Infection and immunity 2010 v.78 no.7 pp. 3064-3072
Clostridium perfringens, DNA, binding sites, chickens, cytotoxicity, enzymes, gastrointestinal system, hepatoma, mutation, necrotic enteritis, operon, pathogenesis, phenotype, poultry industry, reporter genes, sequence analysis, signal transduction, toxins, virulence
Clostridium perfringens causes several diseases in domestic livestock, including necrotic enteritis in chickens, which is of concern to the poultry industry due to its health implications and associated economic cost. The novel pore-forming toxin NetB is a critical virulence factor in the pathogenesis of this disease. In this study, we have examined the regulation of NetB toxin production. In C. perfringens, the quorum sensing-dependent VirSR two-component signal transduction system regulates genes encoding several toxins and extracellular enzymes. Analysis of the sequence upstream of the netB gene revealed the presence of potential DNA binding sites, or VirR boxes, that are recognized by the VirR response regulator. In vitro binding experiments showed that purified VirR was able to recognize and bind to these netB-associated VirR boxes. Furthermore, using a reporter gene assay, the netB VirR boxes were shown to be functional. Mutation of the virR gene in two avian C. perfringens strains was shown to significantly reduce the production of the NetB toxin; culture supernatants derived from these strains were no longer cytotoxic to Leghorn male hepatoma cells.
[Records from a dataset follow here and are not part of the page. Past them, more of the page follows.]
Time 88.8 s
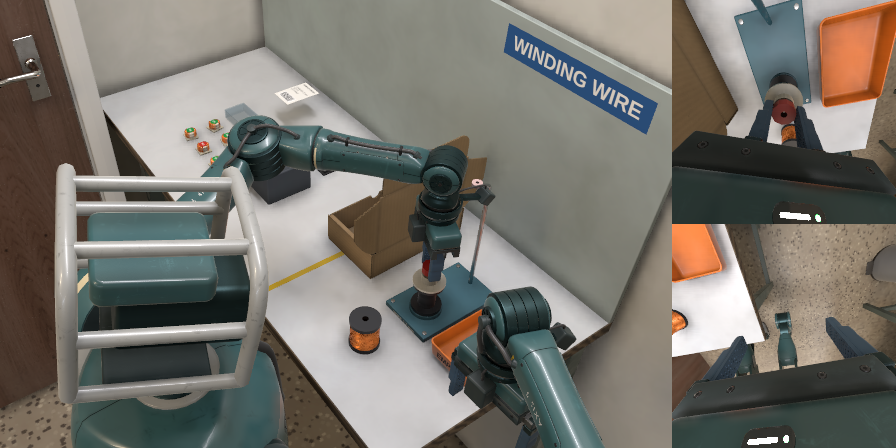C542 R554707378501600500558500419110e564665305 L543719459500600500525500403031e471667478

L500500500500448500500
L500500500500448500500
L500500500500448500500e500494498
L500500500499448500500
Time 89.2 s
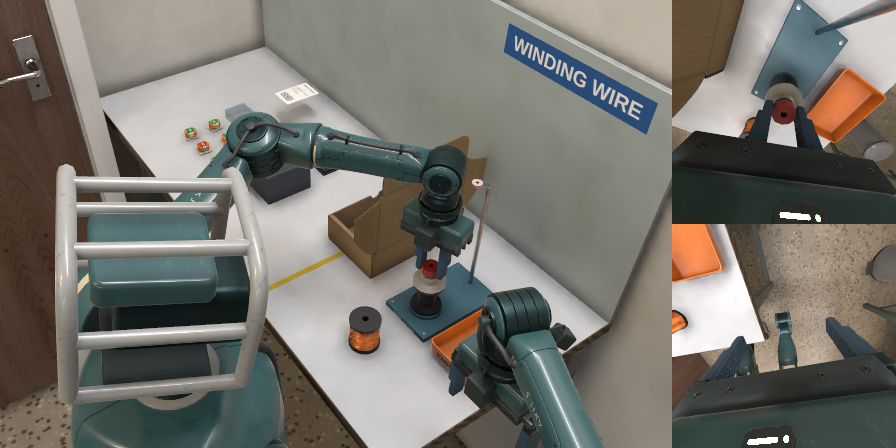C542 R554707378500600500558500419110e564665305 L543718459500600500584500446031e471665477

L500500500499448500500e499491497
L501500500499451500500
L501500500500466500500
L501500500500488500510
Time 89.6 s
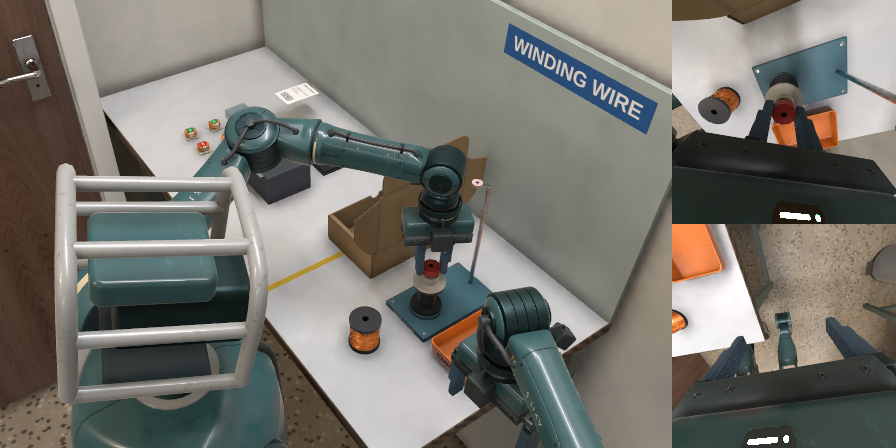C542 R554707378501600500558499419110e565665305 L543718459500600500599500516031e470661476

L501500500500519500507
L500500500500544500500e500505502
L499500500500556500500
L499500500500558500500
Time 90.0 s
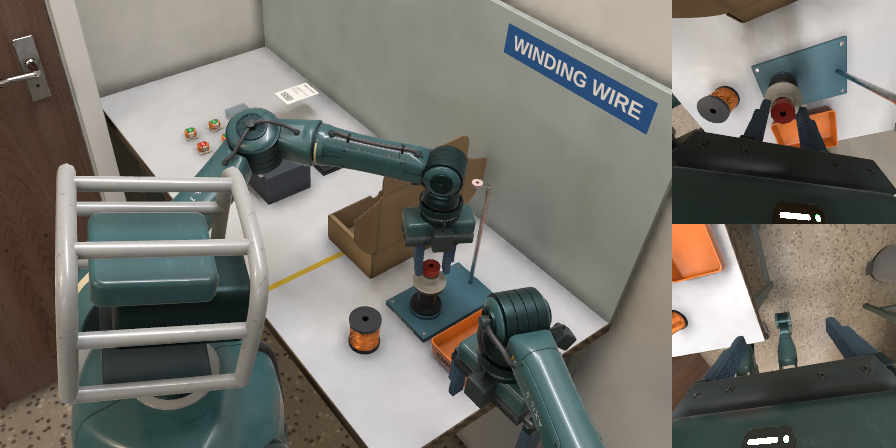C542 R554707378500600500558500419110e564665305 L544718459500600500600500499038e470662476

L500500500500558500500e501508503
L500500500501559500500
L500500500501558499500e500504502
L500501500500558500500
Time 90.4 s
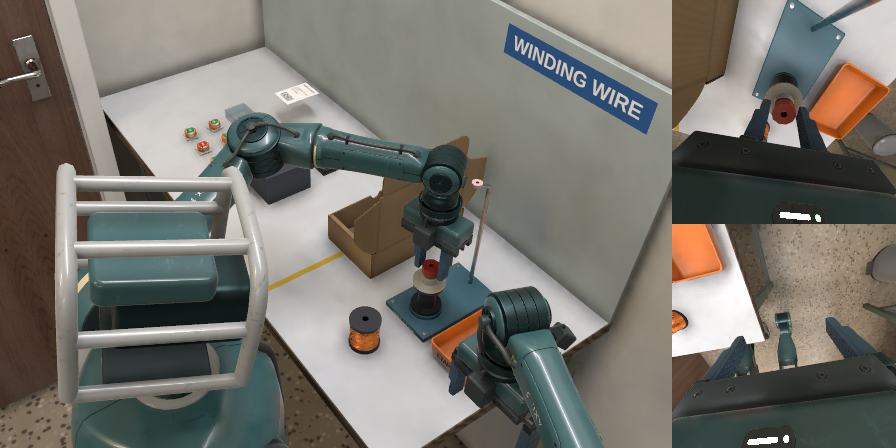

Complementation with the virRS operon restored the toxin phenotypes to wild type. The results also showed that the VirSR two-component system regulates the expression of netB at the level of transcription. We postulate that in the gastrointestinal tract of infected birds, NetB production is upregulated when the population of C. perfringens cells reaches a threshold level that leads to activation of the VirSR system.